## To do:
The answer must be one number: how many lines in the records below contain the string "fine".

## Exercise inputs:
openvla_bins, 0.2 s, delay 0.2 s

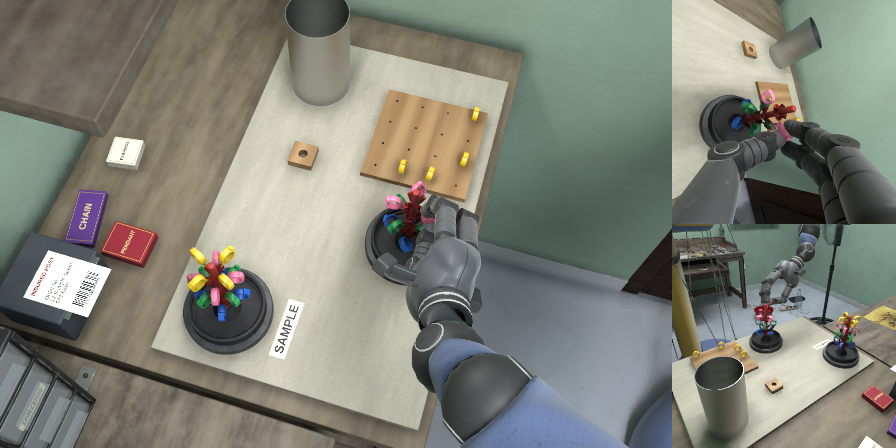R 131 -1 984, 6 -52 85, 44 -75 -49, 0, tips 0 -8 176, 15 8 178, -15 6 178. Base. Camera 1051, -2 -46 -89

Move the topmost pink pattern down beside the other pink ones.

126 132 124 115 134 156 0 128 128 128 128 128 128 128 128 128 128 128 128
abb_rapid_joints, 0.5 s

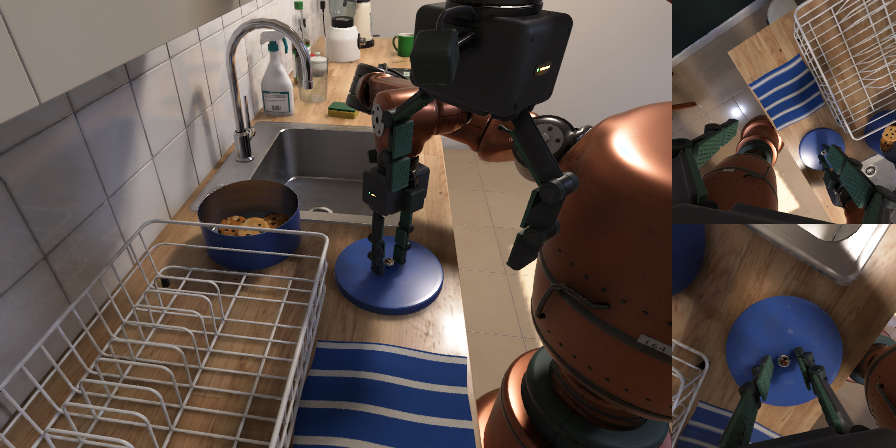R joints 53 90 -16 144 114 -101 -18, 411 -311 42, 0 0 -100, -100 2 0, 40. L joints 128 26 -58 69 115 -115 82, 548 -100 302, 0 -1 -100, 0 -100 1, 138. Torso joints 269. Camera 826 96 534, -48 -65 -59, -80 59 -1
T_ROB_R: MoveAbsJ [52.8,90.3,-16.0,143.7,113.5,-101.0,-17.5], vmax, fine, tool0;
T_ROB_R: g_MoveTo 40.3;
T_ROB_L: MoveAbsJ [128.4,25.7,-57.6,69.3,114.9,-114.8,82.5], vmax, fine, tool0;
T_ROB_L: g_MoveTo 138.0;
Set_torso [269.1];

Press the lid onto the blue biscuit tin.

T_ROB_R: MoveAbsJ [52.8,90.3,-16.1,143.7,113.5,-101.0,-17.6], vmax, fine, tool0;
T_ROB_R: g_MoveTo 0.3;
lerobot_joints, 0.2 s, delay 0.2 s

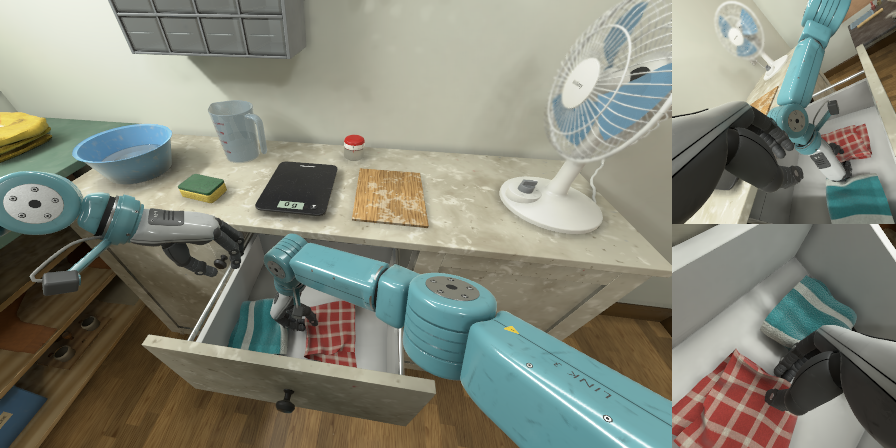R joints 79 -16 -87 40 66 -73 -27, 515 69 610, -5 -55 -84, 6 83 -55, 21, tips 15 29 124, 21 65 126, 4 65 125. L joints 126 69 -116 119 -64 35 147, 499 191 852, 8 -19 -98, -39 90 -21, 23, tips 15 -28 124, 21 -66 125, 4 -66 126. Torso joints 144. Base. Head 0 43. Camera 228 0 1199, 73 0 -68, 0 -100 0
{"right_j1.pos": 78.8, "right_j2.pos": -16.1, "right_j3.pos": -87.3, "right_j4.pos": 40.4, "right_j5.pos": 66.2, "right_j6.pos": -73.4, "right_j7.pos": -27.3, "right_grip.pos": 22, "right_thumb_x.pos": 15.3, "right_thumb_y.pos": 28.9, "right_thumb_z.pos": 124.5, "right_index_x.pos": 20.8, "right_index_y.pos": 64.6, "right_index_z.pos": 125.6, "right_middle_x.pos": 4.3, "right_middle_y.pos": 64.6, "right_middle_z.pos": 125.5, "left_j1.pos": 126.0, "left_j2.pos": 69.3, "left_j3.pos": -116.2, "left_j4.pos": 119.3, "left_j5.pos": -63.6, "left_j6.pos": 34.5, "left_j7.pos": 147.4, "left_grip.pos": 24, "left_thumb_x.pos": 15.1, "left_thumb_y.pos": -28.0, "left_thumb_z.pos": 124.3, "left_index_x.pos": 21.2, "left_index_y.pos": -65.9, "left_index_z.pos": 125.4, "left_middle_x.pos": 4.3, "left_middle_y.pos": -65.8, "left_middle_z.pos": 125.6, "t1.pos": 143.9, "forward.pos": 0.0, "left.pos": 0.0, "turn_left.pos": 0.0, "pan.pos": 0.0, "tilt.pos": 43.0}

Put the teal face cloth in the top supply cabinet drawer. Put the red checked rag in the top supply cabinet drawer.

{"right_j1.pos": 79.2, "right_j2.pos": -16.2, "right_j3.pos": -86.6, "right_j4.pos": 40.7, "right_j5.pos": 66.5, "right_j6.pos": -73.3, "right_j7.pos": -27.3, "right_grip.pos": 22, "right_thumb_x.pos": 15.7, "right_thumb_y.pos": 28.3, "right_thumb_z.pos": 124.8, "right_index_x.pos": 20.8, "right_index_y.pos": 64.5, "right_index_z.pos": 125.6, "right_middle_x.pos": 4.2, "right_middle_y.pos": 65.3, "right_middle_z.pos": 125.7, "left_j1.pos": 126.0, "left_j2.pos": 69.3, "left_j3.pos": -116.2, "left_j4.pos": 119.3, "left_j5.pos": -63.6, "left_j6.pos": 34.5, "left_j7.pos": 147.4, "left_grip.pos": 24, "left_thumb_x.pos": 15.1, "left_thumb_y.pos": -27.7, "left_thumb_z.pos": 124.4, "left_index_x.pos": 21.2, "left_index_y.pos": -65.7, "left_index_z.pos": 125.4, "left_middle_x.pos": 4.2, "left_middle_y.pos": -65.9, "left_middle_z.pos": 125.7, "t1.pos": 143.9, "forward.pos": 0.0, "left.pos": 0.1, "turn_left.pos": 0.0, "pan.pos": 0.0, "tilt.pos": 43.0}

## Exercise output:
3